Friday, 29th November 2024
To guardian.ng
Search

Olayemi Oyebanji: A first lady properly so-called

By Tunde Olofintila
26 September 2023   |   2:57 am
Social psychologists would tell us that no two people – not even a set of identical twins from the same homozygote egg – would behave alike. We are equally made to understand that history sometimes repeats itself while some persona ....
Dr.Olayemi Oyebanji. Pix: Twitter

Sir: Social psychologists would tell us that no two people – not even a set of identical twins from the same homozygote egg – would behave alike. We are equally made to understand that history sometimes repeats itself while some persona (features) in one person in one clime at one point in time may repeat themselves in yet another person in another setting at a different time.

And that brings us to some of the qualities inherent in the Chief Executive Officer of 27-year-old Ekiti State, Governor Biodun Abayomi Oyebanji, aka BAO and his delectable wife, the Academic First Lady of the state, Dr. Olayemi Olajumoke Oyebanji.

Dr. Oyebanji paid a courtesy call on the Founder & Chancellor of Afe Babalola University, Ado-Ekiti, Aare Afe Babalola, for the better part of Tuesday, September 12, 2023.

The copious reference to BAO emanates from the inextricable and unbreakable Omoluabi cord that binds the Ekiti State Family together which manifested the moment the First Lady sited Babalola during her maiden visit to ABUAD. The typical “Yorubanness” (pardon that phraseology) and Omoluabi in her glowed like the bright Northern star as she went on her knees before the Aare Baamofin of Yorubaland and one of the founding fathers of Ekiti State, her exalted office notwithstanding.

For those who may not know, Omoluabi in Yoruba ethos means a through-bred person who is imbued with proper education (eko ile). In Yorubaland, if you behave and comport yourself in ways pleasing to the society, you are called Omoluabi. According to General Adeyinka Adebayo, the Military Governor of the defunct Western Nigeria between 1966 and 1971, “The name Omoluabi immediately conjures the image of a person who has inculcated the home, informal training (eko ile) given and is to be admired and respected.”

After the exchange of pleasantries and the clicking of cameras, the visitor, Dr. Oyebanji, who was visiting ABUAD ranked by Times Higher Education Impact Rankings Number 1 University in Nigeria for two consecutive years (2022 and 2023) and Number 221 in the world in 2023, for the first time, wasted no time in intimating her host, Babalola, about the essence of her visit which was encapsulated in philanthropy, community service and giving back to the society with the ultimate aim of leaving it better than she has met it.

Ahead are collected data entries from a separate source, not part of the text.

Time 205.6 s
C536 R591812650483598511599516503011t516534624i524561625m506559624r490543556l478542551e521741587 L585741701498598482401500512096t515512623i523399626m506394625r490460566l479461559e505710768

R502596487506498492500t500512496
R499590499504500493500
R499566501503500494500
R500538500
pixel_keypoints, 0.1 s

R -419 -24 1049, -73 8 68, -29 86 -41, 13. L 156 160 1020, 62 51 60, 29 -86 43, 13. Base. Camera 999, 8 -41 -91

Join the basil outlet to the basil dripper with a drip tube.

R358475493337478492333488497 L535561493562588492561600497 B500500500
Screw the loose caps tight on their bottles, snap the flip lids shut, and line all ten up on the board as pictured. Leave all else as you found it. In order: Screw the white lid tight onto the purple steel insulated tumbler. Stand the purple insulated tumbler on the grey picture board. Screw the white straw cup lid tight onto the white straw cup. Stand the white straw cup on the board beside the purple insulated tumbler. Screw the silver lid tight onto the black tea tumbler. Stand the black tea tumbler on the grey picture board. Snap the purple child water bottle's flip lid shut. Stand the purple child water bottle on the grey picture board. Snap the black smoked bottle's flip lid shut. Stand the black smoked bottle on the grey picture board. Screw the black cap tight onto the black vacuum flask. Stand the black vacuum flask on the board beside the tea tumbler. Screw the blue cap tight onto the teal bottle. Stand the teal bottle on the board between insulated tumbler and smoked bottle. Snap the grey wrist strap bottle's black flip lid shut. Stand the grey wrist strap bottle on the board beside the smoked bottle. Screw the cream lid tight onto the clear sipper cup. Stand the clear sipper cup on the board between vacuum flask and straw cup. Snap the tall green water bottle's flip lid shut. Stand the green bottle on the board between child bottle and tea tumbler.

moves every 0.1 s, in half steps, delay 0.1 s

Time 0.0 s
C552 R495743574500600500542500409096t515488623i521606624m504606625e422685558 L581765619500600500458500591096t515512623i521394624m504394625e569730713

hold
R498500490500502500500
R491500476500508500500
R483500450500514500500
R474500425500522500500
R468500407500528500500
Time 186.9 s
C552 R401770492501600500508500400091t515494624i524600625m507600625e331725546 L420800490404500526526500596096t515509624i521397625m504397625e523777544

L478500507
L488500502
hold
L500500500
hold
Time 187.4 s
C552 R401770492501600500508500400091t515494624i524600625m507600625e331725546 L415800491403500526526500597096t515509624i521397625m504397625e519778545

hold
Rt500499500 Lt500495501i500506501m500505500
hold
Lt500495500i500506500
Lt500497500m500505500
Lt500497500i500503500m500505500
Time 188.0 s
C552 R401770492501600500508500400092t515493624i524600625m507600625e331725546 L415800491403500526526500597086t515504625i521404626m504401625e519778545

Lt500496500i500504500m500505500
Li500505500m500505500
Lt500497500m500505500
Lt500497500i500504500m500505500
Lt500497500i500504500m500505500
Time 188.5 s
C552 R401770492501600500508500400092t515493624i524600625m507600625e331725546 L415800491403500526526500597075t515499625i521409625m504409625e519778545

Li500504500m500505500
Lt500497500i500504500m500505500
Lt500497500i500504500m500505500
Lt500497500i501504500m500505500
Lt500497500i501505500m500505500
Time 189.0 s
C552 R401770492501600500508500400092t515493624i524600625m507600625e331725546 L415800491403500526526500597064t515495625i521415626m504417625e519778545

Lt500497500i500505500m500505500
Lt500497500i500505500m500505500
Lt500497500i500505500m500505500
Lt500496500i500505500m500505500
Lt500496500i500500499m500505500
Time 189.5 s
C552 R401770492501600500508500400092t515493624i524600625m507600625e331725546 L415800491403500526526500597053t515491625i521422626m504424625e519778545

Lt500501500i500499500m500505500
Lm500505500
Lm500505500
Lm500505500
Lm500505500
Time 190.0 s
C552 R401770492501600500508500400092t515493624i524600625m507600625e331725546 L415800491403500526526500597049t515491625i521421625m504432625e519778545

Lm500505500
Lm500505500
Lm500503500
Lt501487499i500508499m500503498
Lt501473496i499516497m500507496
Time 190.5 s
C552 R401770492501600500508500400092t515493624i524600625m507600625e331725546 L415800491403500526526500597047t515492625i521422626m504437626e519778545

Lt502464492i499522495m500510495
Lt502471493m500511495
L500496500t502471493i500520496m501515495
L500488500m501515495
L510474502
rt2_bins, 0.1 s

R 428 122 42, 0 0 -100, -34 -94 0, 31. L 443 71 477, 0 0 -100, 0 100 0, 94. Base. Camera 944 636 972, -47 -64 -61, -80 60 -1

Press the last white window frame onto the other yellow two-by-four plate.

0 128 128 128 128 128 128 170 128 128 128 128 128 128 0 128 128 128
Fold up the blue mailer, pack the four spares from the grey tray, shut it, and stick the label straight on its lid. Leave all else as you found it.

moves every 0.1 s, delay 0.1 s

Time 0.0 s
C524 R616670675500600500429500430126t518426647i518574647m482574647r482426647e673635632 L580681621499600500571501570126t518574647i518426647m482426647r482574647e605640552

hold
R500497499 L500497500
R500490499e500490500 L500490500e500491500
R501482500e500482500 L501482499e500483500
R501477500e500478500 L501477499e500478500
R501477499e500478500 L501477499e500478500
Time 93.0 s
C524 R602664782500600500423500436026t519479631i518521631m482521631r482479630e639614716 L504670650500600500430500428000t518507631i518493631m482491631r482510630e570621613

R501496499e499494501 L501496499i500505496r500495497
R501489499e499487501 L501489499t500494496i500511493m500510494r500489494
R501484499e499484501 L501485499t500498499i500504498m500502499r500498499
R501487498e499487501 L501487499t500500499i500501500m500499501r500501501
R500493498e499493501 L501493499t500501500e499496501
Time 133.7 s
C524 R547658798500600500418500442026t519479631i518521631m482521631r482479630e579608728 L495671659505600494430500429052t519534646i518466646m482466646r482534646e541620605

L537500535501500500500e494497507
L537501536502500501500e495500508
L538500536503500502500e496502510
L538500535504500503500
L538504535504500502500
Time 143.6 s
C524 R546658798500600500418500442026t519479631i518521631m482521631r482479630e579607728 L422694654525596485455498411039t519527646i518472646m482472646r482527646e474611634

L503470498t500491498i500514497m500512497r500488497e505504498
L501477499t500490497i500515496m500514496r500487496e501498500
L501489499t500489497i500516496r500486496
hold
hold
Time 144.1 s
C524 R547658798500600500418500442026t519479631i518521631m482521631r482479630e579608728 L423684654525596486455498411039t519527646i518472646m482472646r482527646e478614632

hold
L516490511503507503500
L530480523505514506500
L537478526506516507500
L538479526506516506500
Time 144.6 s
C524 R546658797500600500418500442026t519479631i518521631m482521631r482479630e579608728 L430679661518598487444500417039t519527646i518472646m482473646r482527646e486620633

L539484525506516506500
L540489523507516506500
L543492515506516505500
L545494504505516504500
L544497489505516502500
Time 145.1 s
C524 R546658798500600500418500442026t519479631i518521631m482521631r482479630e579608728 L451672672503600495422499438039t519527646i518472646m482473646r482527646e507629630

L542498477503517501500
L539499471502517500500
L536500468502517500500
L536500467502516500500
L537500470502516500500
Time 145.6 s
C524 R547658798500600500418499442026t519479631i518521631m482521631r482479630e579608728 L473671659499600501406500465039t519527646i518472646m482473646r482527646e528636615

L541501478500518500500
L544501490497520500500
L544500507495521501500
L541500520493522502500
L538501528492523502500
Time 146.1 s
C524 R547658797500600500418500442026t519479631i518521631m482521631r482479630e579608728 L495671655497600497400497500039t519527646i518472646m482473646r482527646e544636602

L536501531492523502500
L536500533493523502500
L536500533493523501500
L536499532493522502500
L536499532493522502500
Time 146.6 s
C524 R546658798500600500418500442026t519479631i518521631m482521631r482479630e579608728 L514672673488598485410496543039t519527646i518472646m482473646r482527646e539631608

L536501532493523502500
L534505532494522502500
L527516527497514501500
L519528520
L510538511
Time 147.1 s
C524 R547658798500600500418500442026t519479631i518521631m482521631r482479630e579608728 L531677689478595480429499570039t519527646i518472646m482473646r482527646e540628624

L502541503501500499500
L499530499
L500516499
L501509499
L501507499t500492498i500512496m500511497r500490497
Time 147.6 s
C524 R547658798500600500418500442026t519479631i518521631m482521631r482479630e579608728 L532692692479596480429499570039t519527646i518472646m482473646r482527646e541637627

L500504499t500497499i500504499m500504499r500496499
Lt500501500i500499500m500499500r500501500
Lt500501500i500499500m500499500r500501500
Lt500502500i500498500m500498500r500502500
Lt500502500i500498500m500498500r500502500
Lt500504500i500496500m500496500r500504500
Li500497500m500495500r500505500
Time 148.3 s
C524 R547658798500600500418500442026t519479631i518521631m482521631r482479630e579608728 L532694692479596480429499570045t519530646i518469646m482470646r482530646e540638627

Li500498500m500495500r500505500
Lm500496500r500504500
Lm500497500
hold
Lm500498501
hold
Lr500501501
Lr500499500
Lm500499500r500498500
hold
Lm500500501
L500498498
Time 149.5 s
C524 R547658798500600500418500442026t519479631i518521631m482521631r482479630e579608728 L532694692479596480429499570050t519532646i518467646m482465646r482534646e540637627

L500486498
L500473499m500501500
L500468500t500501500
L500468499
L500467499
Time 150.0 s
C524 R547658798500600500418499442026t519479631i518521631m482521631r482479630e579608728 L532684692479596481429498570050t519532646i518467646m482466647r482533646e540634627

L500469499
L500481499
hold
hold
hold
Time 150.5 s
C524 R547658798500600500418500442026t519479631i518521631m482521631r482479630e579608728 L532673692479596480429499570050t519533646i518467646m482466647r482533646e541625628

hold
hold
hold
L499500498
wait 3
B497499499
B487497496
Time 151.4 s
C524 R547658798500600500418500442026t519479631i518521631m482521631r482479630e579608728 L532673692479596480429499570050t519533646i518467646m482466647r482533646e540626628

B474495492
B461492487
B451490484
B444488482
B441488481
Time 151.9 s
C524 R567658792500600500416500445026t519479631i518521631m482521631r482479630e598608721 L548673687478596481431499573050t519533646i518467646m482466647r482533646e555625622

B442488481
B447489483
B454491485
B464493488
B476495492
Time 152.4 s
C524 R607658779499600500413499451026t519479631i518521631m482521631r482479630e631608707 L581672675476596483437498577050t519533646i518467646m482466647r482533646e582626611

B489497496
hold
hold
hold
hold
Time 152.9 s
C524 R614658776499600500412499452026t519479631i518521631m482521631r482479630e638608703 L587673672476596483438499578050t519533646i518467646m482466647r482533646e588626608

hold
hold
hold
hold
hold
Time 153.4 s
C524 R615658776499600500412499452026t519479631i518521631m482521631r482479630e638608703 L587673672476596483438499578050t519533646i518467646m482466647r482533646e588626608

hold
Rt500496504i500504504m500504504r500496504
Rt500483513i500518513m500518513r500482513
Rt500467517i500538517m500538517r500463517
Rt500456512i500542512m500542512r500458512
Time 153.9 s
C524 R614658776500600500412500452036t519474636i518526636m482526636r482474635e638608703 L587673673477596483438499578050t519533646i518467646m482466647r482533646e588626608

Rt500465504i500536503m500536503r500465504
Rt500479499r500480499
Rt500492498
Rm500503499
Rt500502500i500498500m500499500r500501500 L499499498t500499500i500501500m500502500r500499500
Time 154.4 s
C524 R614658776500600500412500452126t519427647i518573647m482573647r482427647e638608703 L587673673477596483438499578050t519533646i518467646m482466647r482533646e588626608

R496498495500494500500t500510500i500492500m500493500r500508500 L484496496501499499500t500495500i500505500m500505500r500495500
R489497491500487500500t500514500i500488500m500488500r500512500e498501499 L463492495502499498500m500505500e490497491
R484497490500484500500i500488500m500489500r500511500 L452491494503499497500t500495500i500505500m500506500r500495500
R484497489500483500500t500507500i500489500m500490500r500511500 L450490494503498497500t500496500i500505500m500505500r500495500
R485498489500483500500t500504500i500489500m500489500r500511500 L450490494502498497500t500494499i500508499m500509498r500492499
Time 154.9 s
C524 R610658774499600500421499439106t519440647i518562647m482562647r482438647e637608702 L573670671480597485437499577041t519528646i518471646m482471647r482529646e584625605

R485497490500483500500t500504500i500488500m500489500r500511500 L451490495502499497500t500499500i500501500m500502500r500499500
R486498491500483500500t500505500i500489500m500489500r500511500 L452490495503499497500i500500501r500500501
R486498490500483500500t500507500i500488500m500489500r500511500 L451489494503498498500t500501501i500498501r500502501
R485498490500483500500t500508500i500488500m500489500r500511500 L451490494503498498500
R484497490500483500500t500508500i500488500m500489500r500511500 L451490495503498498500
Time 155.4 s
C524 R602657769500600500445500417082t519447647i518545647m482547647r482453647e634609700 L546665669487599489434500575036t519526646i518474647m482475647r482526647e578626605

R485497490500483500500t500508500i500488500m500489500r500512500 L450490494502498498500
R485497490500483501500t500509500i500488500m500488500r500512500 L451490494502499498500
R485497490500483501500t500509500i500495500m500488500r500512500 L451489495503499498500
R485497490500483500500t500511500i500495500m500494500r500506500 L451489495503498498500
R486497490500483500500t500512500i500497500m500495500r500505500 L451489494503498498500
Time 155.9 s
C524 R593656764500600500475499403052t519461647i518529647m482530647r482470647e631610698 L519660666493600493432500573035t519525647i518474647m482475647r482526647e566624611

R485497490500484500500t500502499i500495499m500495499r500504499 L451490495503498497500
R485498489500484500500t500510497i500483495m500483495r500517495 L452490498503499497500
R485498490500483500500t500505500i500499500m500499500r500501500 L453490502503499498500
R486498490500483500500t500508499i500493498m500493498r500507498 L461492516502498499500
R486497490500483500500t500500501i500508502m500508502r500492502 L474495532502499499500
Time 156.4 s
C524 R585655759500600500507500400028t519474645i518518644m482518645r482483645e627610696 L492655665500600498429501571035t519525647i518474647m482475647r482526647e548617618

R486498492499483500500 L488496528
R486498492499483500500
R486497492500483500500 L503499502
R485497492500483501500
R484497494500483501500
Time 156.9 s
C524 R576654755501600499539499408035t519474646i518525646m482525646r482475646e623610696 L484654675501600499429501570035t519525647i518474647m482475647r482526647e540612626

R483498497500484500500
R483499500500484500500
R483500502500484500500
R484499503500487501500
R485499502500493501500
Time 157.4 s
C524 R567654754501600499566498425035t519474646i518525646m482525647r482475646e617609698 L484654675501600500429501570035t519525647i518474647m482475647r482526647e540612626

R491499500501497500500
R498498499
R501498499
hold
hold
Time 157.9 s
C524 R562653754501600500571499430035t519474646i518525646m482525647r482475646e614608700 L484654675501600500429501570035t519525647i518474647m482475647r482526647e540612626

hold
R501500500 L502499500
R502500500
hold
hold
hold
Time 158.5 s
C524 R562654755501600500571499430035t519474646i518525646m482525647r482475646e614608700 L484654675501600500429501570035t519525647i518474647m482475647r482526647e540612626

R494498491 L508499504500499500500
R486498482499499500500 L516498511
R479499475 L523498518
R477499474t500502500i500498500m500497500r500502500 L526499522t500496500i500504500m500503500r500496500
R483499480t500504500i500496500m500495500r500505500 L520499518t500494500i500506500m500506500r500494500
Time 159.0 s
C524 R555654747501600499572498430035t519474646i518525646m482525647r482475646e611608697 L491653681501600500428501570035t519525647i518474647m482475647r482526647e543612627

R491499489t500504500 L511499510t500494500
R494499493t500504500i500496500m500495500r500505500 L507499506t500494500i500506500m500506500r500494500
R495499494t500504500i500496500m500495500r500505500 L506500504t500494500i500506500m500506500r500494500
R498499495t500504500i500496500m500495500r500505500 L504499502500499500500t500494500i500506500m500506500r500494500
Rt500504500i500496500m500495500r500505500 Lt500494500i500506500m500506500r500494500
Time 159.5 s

Dr. Oyebanji, a Senior Lecturer in the Department of Education Management at the University of Ibadan, with over 85 publications in reputable journals to her credit, offered to partner with the university by lecturing on part-time basis to impart knowledge and mentor the students and by providing community service to the 13-year-old university as a way of giving back to the university.

The renown Academic, who had produced six Ph. D graduates and several others at Master’s and Undergraduate levels, maintained that she is ever ready to impart knowledge and mentor the students, thereby contributing her own quota to the best university in Nigeria, according to Times Higher Education Impact Rankings.

The First Lady also used the opportunity to canvass support for her pet project, Widows, Aged, Orphans and the Homeless (WAOH), which according to her, will be officially unveiled in October during the first anniversary of her husband, Governor Biodun Oyebanji, as the Chief Executive of the State.

Speaking specifically of Dr. Oyebanji’s offer to teach ABUAD students and give them academic mentorship, Babalola described the gesture as a welcome development that will be of immense benefit to the students in particular and the larger society in general.
Tunde Olofintila, director, Corporate Affairs, ABUAD, wrote from Ado-Ekiti.